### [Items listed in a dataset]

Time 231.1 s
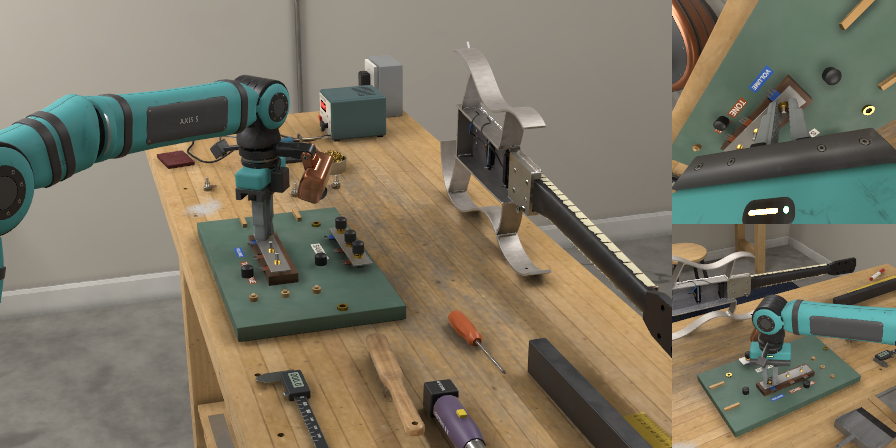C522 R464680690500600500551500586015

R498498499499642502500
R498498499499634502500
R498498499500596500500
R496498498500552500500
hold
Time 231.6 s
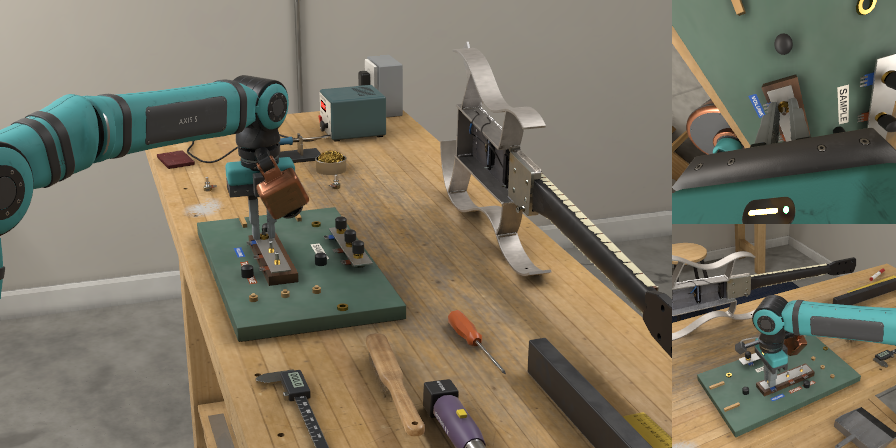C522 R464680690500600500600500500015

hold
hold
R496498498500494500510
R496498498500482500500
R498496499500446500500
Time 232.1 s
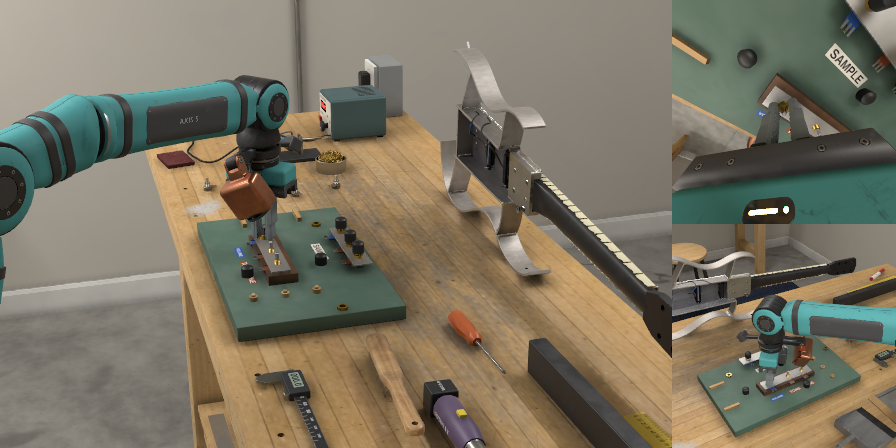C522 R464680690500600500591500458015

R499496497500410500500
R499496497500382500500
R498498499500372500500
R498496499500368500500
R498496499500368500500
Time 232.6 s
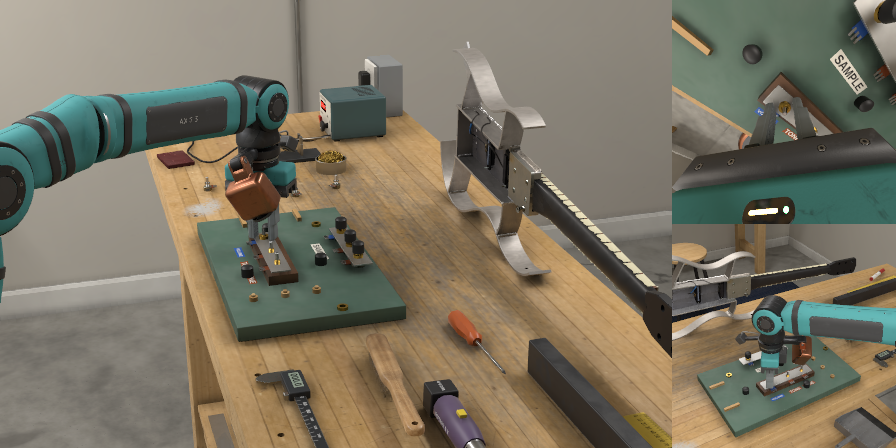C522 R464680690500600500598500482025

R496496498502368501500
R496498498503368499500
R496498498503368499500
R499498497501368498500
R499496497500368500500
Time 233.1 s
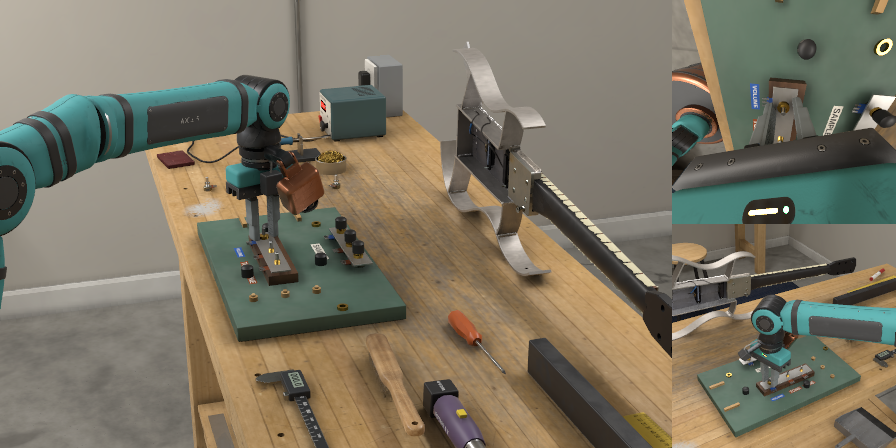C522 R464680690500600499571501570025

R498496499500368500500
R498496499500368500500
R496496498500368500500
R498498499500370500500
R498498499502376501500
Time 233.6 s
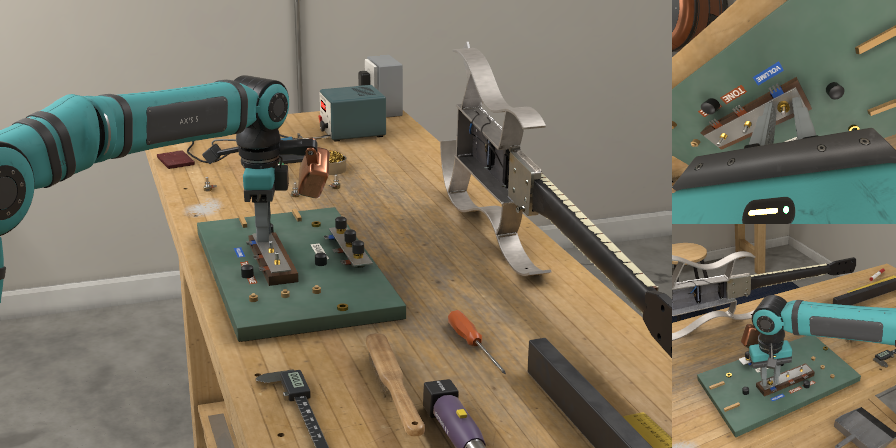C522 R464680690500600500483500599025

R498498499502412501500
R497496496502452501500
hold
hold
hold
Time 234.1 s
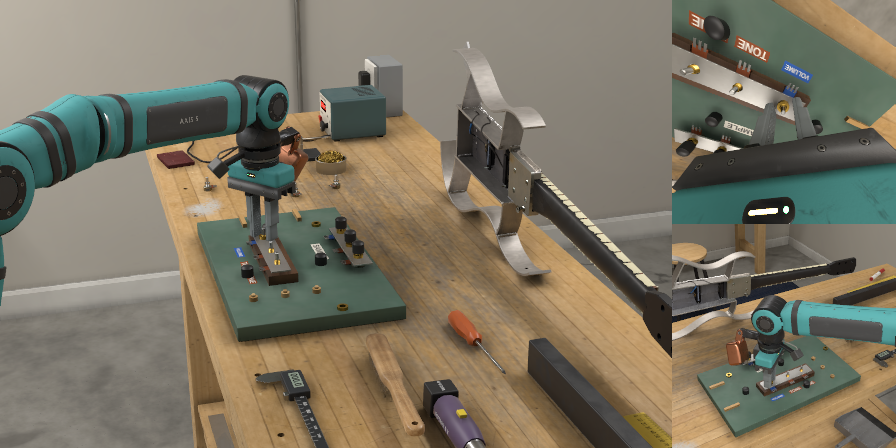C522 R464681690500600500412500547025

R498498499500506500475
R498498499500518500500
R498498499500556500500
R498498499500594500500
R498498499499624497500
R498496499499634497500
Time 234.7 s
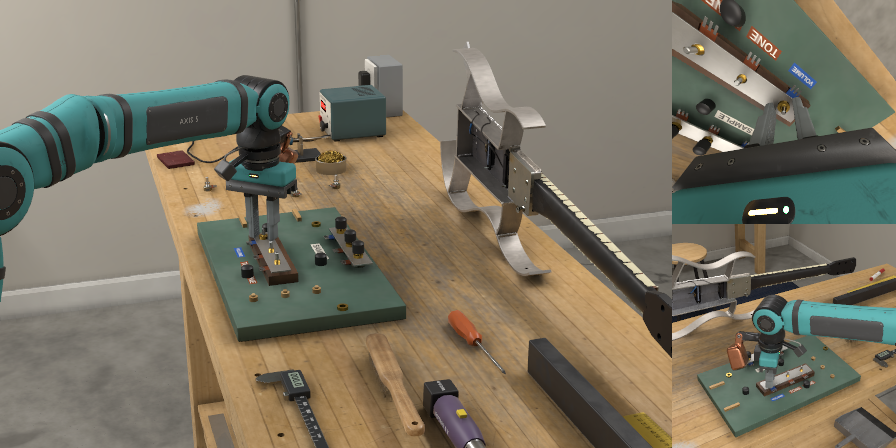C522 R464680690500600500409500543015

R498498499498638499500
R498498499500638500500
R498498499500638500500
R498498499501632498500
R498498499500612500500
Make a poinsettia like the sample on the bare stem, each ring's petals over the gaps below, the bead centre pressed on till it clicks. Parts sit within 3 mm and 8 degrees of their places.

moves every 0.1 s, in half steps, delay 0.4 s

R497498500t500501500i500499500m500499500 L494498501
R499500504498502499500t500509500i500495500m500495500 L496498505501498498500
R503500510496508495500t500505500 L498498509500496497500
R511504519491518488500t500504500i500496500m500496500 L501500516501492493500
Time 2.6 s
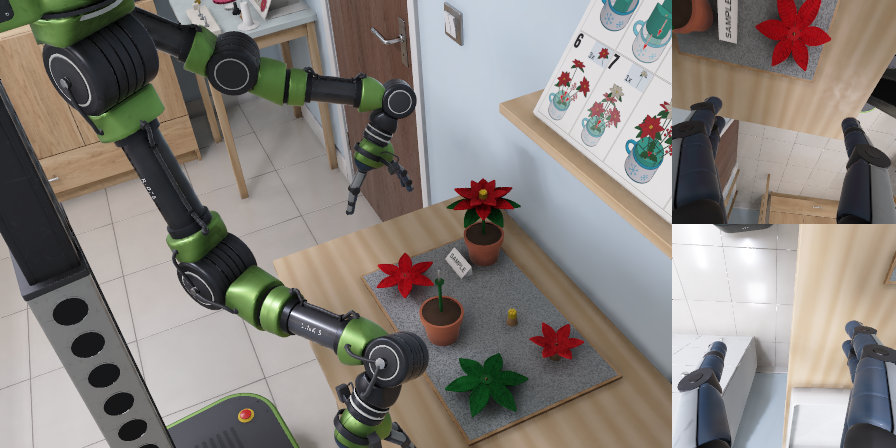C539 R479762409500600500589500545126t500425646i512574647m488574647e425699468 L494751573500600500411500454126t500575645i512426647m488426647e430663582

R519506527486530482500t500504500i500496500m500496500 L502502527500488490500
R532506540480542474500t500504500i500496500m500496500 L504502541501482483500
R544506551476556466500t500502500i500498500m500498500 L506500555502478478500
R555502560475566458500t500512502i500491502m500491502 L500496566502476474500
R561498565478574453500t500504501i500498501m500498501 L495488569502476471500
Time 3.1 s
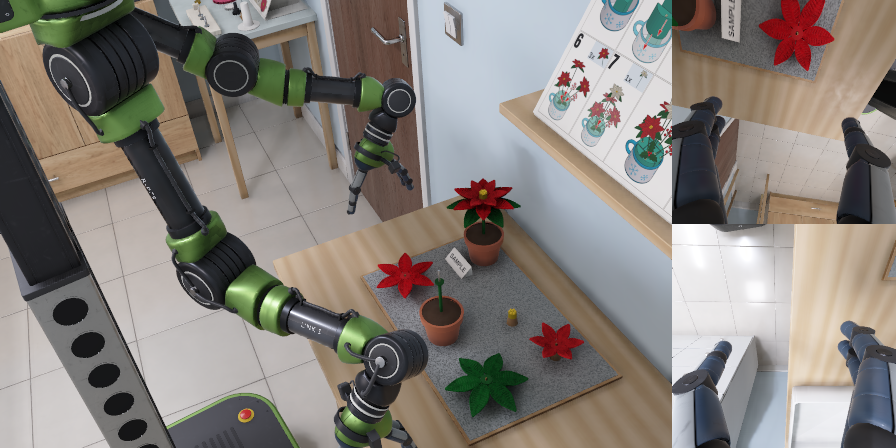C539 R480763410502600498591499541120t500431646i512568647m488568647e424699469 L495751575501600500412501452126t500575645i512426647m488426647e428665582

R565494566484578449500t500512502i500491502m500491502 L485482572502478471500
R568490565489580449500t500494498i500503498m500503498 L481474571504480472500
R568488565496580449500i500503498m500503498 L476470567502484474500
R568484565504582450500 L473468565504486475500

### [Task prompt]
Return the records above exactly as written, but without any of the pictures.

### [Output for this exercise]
Time 231.1 s
C522 R464680690500600500551500586015

R498498499499642502500
R498498499499634502500
R498498499500596500500
R496498498500552500500
hold
Time 231.6 s
C522 R464680690500600500600500500015

hold
hold
R496498498500494500510
R496498498500482500500
R498496499500446500500
Time 232.1 s
C522 R464680690500600500591500458015

R499496497500410500500
R499496497500382500500
R498498499500372500500
R498496499500368500500
R498496499500368500500
Time 232.6 s
C522 R464680690500600500598500482025

R496496498502368501500
R496498498503368499500
R496498498503368499500
R499498497501368498500
R499496497500368500500
Time 233.1 s
C522 R464680690500600499571501570025

R498496499500368500500
R498496499500368500500
R496496498500368500500
R498498499500370500500
R498498499502376501500
Time 233.6 s
C522 R464680690500600500483500599025

R498498499502412501500
R497496496502452501500
hold
hold
hold
Time 234.1 s
C522 R464681690500600500412500547025

R498498499500506500475
R498498499500518500500
R498498499500556500500
R498498499500594500500
R498498499499624497500
R498496499499634497500
Time 234.7 s
C522 R464680690500600500409500543015

R498498499498638499500
R498498499500638500500
R498498499500638500500
R498498499501632498500
R498498499500612500500
Make a poinsettia like the sample on the bare stem, each ring's petals over the gaps below, the bead centre pressed on till it clicks. Parts sit within 3 mm and 8 degrees of their places.

moves every 0.1 s, in half steps, delay 0.4 s

R497498500t500501500i500499500m500499500 L494498501
R499500504498502499500t500509500i500495500m500495500 L496498505501498498500
R503500510496508495500t500505500 L498498509500496497500
R511504519491518488500t500504500i500496500m500496500 L501500516501492493500
Time 2.6 s
C539 R479762409500600500589500545126t500425646i512574647m488574647e425699468 L494751573500600500411500454126t500575645i512426647m488426647e430663582

R519506527486530482500t500504500i500496500m500496500 L502502527500488490500
R532506540480542474500t500504500i500496500m500496500 L504502541501482483500
R544506551476556466500t500502500i500498500m500498500 L506500555502478478500
R555502560475566458500t500512502i500491502m500491502 L500496566502476474500
R561498565478574453500t500504501i500498501m500498501 L495488569502476471500
Time 3.1 s
C539 R480763410502600498591499541120t500431646i512568647m488568647e424699469 L495751575501600500412501452126t500575645i512426647m488426647e428665582

R565494566484578449500t500512502i500491502m500491502 L485482572502478471500
R568490565489580449500t500494498i500503498m500503498 L481474571504480472500
R568488565496580449500i500503498m500503498 L476470567502484474500
R568484565504582450500 L473468565504486475500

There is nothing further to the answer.